What Is Statistics?

  • Informally speaking, statistics aims to infer the properties and characteristics of the underlying distribution of data given some set of samples/observations/measurements drawn from this unknown distribution. For example, suppose the target distribution is parametrized by parameter \(\pmb{\theta}\). In that case, the goal is to find the best \(\pmb{\theta}\) in some sense to agree with the set of the collected observations/samples. As a result, we have three main components of every statistic problem:
    • A probability distribution generating the data
    • Samples/Observations/Measurements. We are given \(n\) samples drawn from the probability distribution generating the data.
    • Properties of the distribution about which inferences are drawn
  • In general, there are two approaches for statistical problems: parametric methods and non-parametric methods. parametric methods assume strong assumptions about data distribution of the data such as having a fixed number of parameters with respect to the number of samples, while non-parametric methods make fewer assumptions about the underlying distribution of the data (e.g., no assumption made for the form of the distribution) and assume that the number of parameters of the data distribution grows with the number of data samples.
  • Statistic problems can be categorized into one of three areas of point estimation, hypothesis testing, and interval (set) estimation, where depending on the methods, we can approach these problems as frequentists or in a Bayesian way.
    • Point estimation produces a single estimate which is an approximation of the true parameter.
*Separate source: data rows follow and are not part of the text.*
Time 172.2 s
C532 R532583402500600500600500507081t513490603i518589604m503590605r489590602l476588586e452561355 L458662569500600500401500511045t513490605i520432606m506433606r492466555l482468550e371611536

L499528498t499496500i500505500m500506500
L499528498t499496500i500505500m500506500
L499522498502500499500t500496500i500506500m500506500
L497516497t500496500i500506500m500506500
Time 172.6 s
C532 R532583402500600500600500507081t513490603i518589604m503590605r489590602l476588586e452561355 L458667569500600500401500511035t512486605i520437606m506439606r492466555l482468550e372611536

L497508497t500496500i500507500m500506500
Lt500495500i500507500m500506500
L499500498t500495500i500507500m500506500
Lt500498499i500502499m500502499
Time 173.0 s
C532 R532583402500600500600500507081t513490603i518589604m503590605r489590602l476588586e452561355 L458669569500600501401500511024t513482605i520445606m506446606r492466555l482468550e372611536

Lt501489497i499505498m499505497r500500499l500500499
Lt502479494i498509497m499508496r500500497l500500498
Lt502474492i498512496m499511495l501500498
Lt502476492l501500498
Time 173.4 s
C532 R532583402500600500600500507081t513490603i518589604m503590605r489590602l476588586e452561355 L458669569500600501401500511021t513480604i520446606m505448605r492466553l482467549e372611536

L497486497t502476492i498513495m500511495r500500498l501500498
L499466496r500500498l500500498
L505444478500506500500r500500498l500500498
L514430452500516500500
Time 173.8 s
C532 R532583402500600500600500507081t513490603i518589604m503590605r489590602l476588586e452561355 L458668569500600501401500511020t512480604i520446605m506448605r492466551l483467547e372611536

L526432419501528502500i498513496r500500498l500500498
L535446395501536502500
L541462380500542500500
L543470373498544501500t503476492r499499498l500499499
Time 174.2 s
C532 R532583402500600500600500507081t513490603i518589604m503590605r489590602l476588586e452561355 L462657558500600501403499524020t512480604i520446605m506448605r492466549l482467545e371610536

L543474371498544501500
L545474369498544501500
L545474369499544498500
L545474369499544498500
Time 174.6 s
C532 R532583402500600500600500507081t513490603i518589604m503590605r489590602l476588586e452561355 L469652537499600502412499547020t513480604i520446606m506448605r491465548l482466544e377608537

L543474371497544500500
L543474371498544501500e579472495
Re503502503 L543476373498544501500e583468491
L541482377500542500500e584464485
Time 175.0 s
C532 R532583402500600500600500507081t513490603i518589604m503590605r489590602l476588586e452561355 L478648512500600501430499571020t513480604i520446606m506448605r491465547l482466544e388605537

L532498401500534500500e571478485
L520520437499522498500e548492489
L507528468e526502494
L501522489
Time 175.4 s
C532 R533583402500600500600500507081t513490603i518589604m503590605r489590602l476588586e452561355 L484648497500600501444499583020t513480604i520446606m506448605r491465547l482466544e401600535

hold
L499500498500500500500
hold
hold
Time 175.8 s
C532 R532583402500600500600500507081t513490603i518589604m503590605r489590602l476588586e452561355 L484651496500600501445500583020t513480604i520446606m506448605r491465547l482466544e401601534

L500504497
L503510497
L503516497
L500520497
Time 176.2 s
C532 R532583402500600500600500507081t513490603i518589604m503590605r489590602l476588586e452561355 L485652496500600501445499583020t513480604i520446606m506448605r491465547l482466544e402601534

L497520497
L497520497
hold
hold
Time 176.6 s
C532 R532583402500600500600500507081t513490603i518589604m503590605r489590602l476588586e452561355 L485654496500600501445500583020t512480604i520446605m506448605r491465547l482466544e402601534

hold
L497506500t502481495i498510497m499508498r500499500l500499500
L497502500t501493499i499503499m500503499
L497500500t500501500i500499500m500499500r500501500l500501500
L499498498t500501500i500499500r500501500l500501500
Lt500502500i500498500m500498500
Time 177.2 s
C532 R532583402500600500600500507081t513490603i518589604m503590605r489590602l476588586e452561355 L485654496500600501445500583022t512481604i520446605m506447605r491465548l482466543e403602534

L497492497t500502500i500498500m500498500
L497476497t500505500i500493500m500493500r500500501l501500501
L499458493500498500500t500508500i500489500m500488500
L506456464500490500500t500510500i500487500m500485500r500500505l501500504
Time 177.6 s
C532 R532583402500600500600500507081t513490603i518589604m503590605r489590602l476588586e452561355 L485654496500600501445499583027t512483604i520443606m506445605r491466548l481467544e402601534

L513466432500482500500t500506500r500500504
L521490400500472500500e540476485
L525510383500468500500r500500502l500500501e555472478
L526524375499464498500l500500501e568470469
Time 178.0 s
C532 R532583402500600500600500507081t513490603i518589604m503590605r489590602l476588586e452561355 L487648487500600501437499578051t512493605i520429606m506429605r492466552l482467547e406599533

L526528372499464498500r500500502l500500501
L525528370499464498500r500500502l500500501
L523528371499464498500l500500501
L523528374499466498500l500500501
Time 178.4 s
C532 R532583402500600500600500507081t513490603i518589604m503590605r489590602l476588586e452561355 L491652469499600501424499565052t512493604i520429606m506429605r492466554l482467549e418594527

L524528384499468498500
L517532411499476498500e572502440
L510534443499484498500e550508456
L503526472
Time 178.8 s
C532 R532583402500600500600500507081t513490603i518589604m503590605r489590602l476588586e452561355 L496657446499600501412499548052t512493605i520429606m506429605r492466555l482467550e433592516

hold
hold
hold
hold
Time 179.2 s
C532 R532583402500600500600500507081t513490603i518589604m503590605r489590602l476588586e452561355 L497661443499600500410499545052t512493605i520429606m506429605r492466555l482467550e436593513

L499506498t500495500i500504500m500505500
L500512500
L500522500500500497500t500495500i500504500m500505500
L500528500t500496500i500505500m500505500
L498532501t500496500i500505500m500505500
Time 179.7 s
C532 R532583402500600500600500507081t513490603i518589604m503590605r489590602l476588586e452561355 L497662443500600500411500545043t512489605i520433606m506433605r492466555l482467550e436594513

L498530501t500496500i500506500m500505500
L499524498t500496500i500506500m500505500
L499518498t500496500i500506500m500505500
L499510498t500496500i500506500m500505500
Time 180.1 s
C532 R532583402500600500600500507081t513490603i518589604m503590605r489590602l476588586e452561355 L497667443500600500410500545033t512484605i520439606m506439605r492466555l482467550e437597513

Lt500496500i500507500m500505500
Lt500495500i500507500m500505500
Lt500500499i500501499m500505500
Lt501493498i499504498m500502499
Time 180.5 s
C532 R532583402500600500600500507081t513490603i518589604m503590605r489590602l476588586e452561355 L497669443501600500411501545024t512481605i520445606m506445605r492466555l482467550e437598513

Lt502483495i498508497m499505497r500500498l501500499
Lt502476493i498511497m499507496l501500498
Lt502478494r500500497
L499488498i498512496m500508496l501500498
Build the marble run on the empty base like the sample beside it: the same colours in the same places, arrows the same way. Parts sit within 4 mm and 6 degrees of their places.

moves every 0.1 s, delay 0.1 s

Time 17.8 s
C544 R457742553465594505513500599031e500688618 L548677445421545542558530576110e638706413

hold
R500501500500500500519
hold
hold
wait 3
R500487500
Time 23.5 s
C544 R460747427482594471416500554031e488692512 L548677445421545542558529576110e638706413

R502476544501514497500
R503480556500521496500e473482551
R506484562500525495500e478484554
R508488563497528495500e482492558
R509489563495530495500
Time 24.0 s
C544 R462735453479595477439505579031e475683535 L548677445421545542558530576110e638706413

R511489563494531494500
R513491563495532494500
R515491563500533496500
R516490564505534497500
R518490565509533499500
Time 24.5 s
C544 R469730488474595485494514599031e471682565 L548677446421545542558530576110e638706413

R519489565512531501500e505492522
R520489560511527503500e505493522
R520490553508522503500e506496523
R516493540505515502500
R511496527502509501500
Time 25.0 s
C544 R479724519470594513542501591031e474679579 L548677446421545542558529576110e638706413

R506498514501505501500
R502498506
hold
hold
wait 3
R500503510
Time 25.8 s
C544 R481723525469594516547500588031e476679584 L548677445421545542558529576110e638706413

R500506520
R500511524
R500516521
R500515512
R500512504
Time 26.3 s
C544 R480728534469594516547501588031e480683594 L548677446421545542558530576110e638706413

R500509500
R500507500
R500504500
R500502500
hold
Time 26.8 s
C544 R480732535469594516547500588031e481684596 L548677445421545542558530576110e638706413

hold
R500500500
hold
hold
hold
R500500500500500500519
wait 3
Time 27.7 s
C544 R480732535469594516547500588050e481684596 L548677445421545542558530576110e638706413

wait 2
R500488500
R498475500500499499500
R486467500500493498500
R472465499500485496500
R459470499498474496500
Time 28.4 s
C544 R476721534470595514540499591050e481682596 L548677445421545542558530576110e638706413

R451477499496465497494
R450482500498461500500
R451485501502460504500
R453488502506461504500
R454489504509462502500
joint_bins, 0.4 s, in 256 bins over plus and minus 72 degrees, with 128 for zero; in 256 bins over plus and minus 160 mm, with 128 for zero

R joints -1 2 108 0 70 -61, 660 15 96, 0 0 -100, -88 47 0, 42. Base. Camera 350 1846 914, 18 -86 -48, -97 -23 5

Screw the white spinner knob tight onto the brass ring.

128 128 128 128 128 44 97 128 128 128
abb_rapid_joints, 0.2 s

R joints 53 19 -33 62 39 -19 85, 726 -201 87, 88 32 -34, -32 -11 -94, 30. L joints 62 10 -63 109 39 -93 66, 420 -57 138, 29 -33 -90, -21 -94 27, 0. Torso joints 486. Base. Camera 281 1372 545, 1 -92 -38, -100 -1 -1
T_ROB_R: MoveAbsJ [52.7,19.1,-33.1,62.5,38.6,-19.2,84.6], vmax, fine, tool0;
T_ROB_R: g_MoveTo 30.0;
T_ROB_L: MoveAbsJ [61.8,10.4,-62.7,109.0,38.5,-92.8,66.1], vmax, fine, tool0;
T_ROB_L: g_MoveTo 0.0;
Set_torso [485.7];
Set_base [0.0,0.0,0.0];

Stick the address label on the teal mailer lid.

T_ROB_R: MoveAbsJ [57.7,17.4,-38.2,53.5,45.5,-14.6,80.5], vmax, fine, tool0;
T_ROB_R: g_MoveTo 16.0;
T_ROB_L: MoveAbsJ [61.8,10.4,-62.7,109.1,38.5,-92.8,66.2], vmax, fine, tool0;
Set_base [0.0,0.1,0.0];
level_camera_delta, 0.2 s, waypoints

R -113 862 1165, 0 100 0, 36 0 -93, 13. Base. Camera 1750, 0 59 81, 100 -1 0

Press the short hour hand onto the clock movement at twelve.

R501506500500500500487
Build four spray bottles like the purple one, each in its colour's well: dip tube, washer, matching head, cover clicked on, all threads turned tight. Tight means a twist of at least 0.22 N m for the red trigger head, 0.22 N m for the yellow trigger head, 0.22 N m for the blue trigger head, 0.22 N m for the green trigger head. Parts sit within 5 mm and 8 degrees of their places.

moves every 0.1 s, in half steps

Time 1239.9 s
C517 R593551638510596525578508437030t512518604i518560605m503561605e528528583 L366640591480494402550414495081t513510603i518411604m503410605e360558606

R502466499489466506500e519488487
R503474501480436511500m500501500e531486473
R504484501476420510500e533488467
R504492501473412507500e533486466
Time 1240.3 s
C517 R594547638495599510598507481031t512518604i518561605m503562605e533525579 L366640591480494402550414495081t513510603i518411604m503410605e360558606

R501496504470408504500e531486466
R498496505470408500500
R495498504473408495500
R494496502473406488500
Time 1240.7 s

In set estimation, we produce a set of estimates which is supposed to include the ground-truth parameter with high probability.

Point Estimation

  • Here we focus on parametric methods and assume that our unknown underlying distribution is parametrized by parameter \(\pmb{\theta}\). The process of estimating \(\pmb{\theta}\) from the data set is called model fitting, or training, and is a central problem in machine learning (we state our results for the continuous random variables. The same thing holds for the discrete case).
    • Let \(\mathbf{x}\in\mathcal{X}\) be a realization from a random vector \(\mathbf{X}\sim p(\mathbf{x})\). An estimator of the parameter \(\pmb{\theta}\) is a function of the given data samples with size \(n\) denoted by \(\hat{\pmb{\theta}} _n(\mathbf{x}) = \hat{\pmb{\theta}}_n = \hat{\pmb{\theta}}\).
  • In the point estimation problems, we want to estimate our parameters, and we don’t quantify how confident we are about the estimation.
  • Since \(\hat{\pmb{\theta}}\) is an estimate of the ground-truth parameter \(\pmb{\theta}\), there is going to be (inevitably) an error. That is, the error vector is given by \(\pmb{e} = \pmb{\theta} - \hat{\pmb{\theta}}\). The goal of statistical models is to minimize this error in some sense.
  • To capture the notion of minimization of the error, we use the concept of a loss function, i.e., the loss incurred due to the error in estimating the ground truth parameter \(\pmb{\theta}\). This is denoted by \(\mathcal{L}(\pmb{\theta}, \hat{\pmb{\theta}})\). Depending on the nature of the problem, there are different loss functions. Two most common of these are \(\ell_2 = \| \pmb{\theta}- \hat{\pmb{\theta}} \| _2^2\) loss and \(\ell_1 = \| \pmb{\theta}- \hat{\pmb{\theta}} \| _1\) loss functions.
    • As we will see in the ML (supervised) models, the loss function measures the discrepancy between the ground truth labels and the prediction, which is a function of the parameters we want to optimize over.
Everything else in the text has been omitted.